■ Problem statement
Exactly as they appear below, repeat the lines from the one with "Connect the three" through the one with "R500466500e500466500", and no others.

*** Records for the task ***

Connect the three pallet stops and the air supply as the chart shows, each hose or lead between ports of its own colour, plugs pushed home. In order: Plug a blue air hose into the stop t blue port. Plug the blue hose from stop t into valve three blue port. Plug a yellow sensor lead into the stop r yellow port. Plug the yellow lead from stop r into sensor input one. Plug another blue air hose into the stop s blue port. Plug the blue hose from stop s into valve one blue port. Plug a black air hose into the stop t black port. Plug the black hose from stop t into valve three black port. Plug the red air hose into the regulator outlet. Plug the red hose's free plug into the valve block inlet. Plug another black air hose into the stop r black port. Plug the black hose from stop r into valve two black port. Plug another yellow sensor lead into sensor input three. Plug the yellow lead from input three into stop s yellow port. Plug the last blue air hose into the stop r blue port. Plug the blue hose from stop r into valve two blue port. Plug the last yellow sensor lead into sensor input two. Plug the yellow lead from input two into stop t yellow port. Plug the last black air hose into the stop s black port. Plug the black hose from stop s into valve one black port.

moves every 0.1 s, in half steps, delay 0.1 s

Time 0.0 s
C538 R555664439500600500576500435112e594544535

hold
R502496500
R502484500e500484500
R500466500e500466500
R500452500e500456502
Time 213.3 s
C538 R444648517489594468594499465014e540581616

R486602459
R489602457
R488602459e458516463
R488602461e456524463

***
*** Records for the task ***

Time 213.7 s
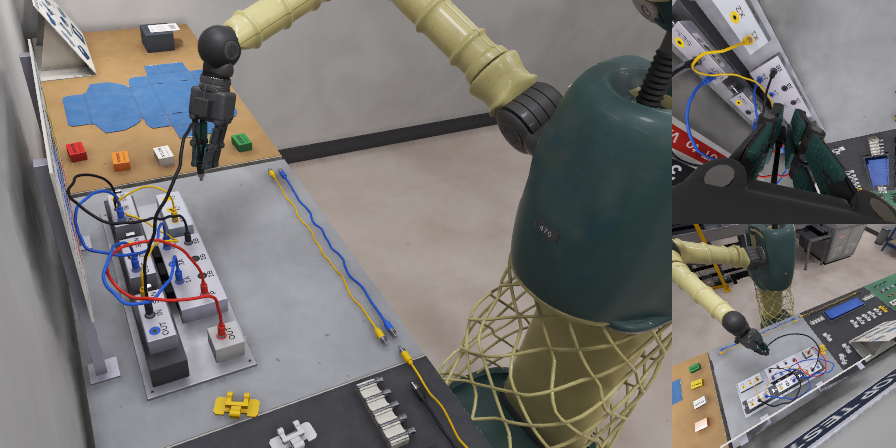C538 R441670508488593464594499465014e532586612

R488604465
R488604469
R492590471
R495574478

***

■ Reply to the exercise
Connect the three pallet stops and the air supply as the chart shows, each hose or lead between ports of its own colour, plugs pushed home. In order: Plug a blue air hose into the stop t blue port. Plug the blue hose from stop t into valve three blue port. Plug a yellow sensor lead into the stop r yellow port. Plug the yellow lead from stop r into sensor input one. Plug another blue air hose into the stop s blue port. Plug the blue hose from stop s into valve one blue port. Plug a black air hose into the stop t black port. Plug the black hose from stop t into valve three black port. Plug the red air hose into the regulator outlet. Plug the red hose's free plug into the valve block inlet. Plug another black air hose into the stop r black port. Plug the black hose from stop r into valve two black port. Plug another yellow sensor lead into sensor input three. Plug the yellow lead from input three into stop s yellow port. Plug the last blue air hose into the stop r blue port. Plug the blue hose from stop r into valve two blue port. Plug the last yellow sensor lead into sensor input two. Plug the yellow lead from input two into stop t yellow port. Plug the last black air hose into the stop s black port. Plug the black hose from stop s into valve one black port.

moves every 0.1 s, in half steps, delay 0.1 s

Time 0.0 s
C538 R555664439500600500576500435112e594544535

hold
R502496500
R502484500e500484500
R500466500e500466500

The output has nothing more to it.